Opponents are calling it a tax on the second amendment, but Cook County Board President Toni Preckwinkle is mulling a violence tax on guns and ammunition sold in the city and suburbs, according to a report by the Chicago Sun-Times.
The purpose of the tax isn’t so much as a new revenue stream – the county maintains a $115 million budget deficit – but rather an initiative to curb the amount of guns that are on the market and decrease the ongoing violence.
Two pieces of legislation, HB5167 and HB1274, are currently in the midst of being tabled and are stuck in the House Rules Committee. They are sponsored by Democratic Chicago Rep. Kelly Cassidy and 4th Ward Alderman Will Burns.
One of the bills proposes a two percent ammunition tax. Past plans have included a 10-cents-a-bullet tax, which has actually been implemented in the state of Tennessee.
Police statistics note that murders in Chicago are up by 25 percent and the violence has led to the county jail to quickly fill up. With a maximum capacity of a little more than 10,000, it currently has more than 9,000 inmates. This, according to the county, is costing a lot of money.
“It impacts law enforcement, both at the city and the county [levels],” said Kurt Summers, Preckwinkle’s chief of staff, in an interview with the Chicago news organization on Monday. “It impacts the courtrooms, the public defender and state’s attorney that are in there, the judges that are in there, the clerk of the court that has to sit there, the sheriff’s deputies that are in that courtroom and it impacts the jail — the folks that are sitting there at $143 a day.”
The county has approximately a $3 billion budget and about two-thirds of the budget goes toward public health care, hospitals and the criminal justice system.
Summers went onto explain that if a person is shot then they are most likely going to wind up in a facility such as the Stroger Hospital, a Level 1 trauma center. It costs $52,000 to treat a gunshot victim who does not have insurance, which is about 70 percent of the wounded.
Peckwinkle is expected to deliver her 2013 budget next week. The budget was forecasted to be $267 million but has dropped to $115 million mostly due to various cost-cutting measures and higher-than-expected revenues.
The gun lobby has stated that it will fight the legislation.
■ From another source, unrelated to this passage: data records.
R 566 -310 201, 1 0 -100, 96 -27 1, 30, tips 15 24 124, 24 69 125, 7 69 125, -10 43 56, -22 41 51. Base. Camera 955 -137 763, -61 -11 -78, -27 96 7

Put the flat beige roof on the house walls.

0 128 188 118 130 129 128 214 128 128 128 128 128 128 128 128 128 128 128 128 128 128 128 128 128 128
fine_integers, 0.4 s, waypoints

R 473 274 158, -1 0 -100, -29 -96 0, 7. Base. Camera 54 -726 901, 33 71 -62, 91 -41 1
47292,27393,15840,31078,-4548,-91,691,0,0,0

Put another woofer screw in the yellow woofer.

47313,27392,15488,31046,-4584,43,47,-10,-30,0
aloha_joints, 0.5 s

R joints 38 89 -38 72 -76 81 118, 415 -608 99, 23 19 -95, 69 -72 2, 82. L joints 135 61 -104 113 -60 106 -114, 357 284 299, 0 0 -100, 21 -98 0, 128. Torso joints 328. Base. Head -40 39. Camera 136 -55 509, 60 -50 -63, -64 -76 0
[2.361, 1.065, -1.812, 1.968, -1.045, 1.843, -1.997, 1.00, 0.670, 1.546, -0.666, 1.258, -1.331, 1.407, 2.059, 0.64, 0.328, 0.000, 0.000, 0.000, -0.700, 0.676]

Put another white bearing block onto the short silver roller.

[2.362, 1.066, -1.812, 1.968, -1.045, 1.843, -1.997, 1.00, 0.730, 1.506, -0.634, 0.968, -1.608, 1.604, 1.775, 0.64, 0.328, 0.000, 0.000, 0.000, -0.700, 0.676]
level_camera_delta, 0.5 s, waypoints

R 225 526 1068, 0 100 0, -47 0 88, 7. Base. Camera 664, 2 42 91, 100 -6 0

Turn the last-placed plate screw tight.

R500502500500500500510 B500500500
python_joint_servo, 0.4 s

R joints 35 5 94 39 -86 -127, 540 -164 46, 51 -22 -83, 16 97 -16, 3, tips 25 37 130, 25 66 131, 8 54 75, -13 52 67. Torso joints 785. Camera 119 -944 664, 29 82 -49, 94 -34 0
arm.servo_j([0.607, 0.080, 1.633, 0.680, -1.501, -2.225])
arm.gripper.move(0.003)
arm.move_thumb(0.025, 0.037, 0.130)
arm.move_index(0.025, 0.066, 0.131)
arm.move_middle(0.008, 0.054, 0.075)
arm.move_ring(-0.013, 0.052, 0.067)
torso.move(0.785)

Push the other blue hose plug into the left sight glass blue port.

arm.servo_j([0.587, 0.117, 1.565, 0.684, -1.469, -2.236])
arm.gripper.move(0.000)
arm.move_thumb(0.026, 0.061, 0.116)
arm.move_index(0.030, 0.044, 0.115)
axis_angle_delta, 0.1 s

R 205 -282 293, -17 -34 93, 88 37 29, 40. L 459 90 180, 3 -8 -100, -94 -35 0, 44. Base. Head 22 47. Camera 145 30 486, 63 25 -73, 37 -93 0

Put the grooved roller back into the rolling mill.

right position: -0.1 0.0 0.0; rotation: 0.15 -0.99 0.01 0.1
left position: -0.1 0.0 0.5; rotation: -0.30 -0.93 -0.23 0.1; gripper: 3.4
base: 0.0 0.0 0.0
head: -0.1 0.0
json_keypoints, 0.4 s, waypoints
Todd Vandermyde, a National Rifle Association lobbyist, said that Chicago and the county have a gun violence problem, which originates from drug, gang and education derelictions. He added that it’s an iniquitous tax on the second amendment and it will hurt the poor.
“It is another way to enact a Jim Crow law and keep people from exercising their constitutional right,” explained Vandermyde. “All you’re doing is jacking up the price of guns and ammunition — for someone who can least afford it. The problem with something like this is that you’re hurting people who don’t have the ability to get out of Cook County. So if you have someone in Englewood, they have to venture out to DuPage County, to Will County? I don’t think so.”
Others also make the argument that gun regulation doesn’t deter crime because an honest and decent citizen and gun owner will follow the rules and regulations. Meanwhile, the criminal is indifferent to government laws and is not going to seek the necessary licenses in order to own or purchase a weapon.
According to FBI statistics and figures from the Metropolitan Police Department (up to 2005), when Washington, D.C. passed its gun ban 30 years ago, the murder rate went up, while the rest of the United States went down. A report from the National Academy of Sciences studied the issue in a Critical Review and could not find a gun regulation that reduced crime.